Coleman v. Lemke

Decision Date08 January 2014
Docket NumberNo. 12–2000.,12–2000.
Citation739 F.3d 342
PartiesMaurice COLEMAN, Petitioner–Appellant, v. Michael LEMKE, Warden, Respondent–Appellee.
CourtU.S. Court of Appeals — Seventh Circuit

OPINION TEXT STARTS HERE

Steven Shobat, Attorney, Chicago, IL, for PetitionerAppellant.

Drew Meyer, Attorney, Office of The Attorney General, Chicago, IL, for RespondentAppellee.

Before KANNE, ROVNER, and WILLIAMS, Circuit Judges.

WILLIAMS, Circuit Judge.

Maurice Coleman's collateral challenge of his 1983 murder and armed robbery convictions is before us a second time. In the first appeal, we reversed the district court's denial of Coleman's habeas petition. Coleman v. Hardy (“ Coleman I ”), 628 F.3d 314, 323 (7th Cir.2010). We concluded that the facts underlying Coleman's petition could potentially demonstrate his actual innocence of the state charges and ordered the district court to conduct an evidentiary hearing on the issue. Id. at 322–23 (citing 28 U.S.C. § 2254(e)(2)(B)). On remand, the parties completed discovery and the district court held a two-day evidentiary hearing. After the hearing, the district court examined the entirety of the evidentiary record and concluded that Coleman had not satisfied the actual innocence standard. Because Coleman needed to make this showing in order for the court to excuse his failure to exhaust state remedies and consider his substantive ineffective habeas claim, the court denied his petition.

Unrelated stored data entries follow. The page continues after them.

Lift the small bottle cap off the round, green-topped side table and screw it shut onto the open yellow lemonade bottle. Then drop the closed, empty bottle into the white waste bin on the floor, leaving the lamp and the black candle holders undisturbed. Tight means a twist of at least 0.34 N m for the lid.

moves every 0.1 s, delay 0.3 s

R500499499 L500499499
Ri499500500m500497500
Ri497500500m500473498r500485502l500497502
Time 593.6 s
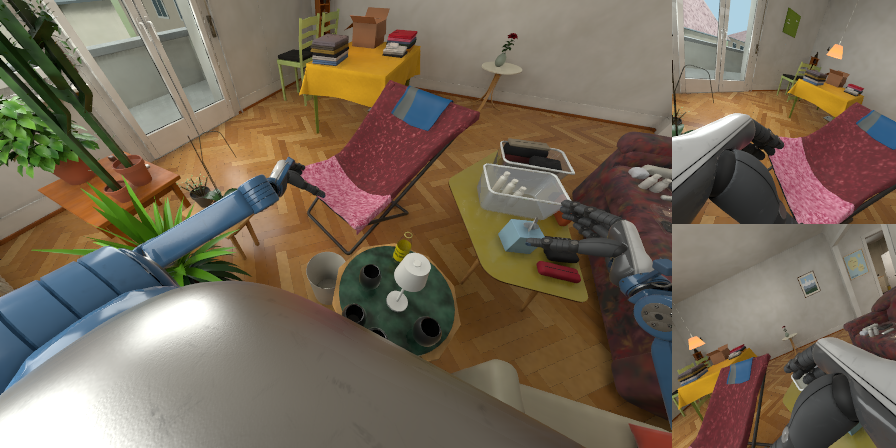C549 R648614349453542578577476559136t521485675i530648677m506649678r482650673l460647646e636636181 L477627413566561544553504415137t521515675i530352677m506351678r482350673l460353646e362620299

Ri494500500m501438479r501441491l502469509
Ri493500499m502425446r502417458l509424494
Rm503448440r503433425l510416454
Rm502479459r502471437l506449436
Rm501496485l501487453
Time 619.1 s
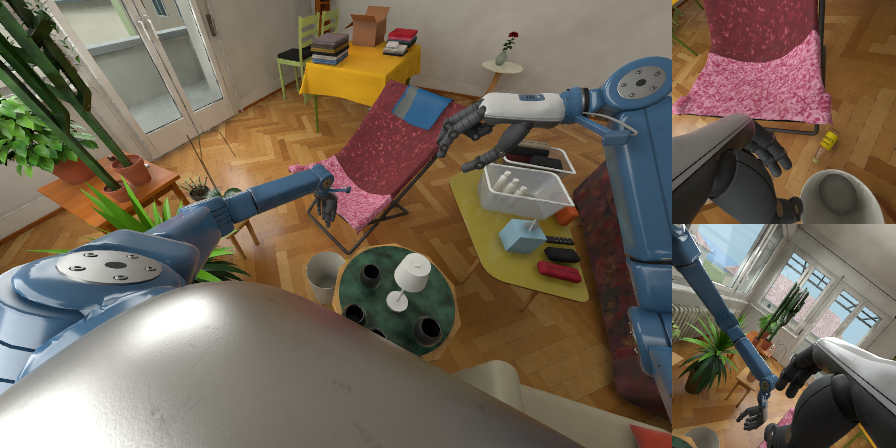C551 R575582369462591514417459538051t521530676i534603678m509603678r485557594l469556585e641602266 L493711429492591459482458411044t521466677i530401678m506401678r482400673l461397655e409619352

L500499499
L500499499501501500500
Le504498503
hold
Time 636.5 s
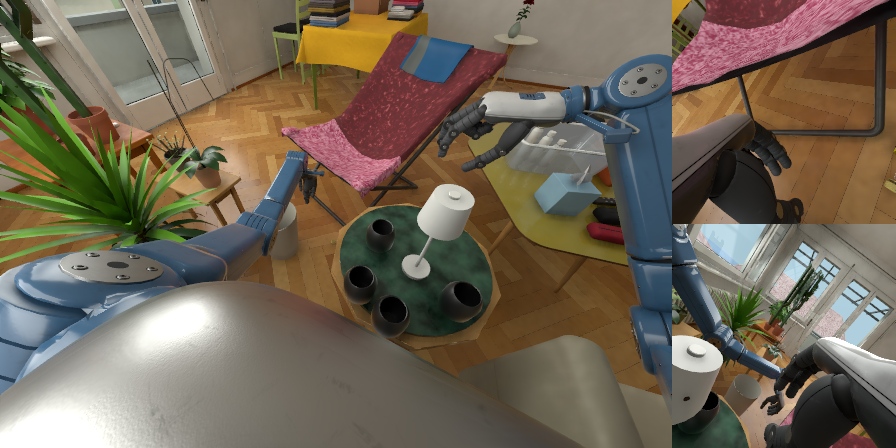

After reviewing the extensive record from Coleman's pretrial investigation, trial, state collateral review, and federal habeas proceedings, we agree with the district court that Coleman has not demonstrated his actual innocence. Much of the evidence Coleman presented to establish his innocence was unreliable. Even though Coleman did introduce evidence that two eyewitnesses were unable to place him at the scene of the crime, this was not enough to overcome the testimony of two eyewitnesses to the crime who identified Coleman as the perpetrator and another witness who implicated Coleman in the murder. Absent a showing of his actual innocence, we must refrain from reviewing the substance of Coleman's procedurally defaulted habeas claims. We affirm the denial of his habeas petition.

I. BACKGROUND1
A. Offense, Investigation, and Trial

On the evening of August 2, 1981, a drug dealer named Terrell Jackson (“TJ”) was shot to death in his home on Chicago's South Side. TJ's brother, Arlander Adamson, and his stepdaughter, Gwen Thomas, were both in the house at the time of the murder. According to Adamson, two men entered the house, pointed their guns at Adamson, tied his hands behind his back, and gagged him. The gunmen forced Adamson up the stairs to TJ's bedroom. Adamson was thrown to the floor, face down. The gunmen repeatedly asked TJ where he kept his money. When TJ refused to cooperate, the assailants fired multiple bullets into him.

One of the gunmen proceeded into the next room where Thomas was watching television with her week-old baby. Thomas was forced into the other bedroom where she was tied up and placed on the floor next to Adamson and a dying TJ. The gunmen eventually left the house and TJ soon succumbed to his wounds.

Adamson and Thomas did not know the gunmen and were only able to provide general descriptions in their initial statements to police. On the day of the crime, they viewed mug shot photos of possible suspects but did not identify TJ's murderer. When police searched the scene, they found an unloaded .22 caliber revolver under TJ's mattress. Ballistics tests later revealed that none of the bullets recovered at the scene came from the gun. According to the initial police report of the incident, the gunmen stole a necklace and ring with the initials “TJ” written in diamonds.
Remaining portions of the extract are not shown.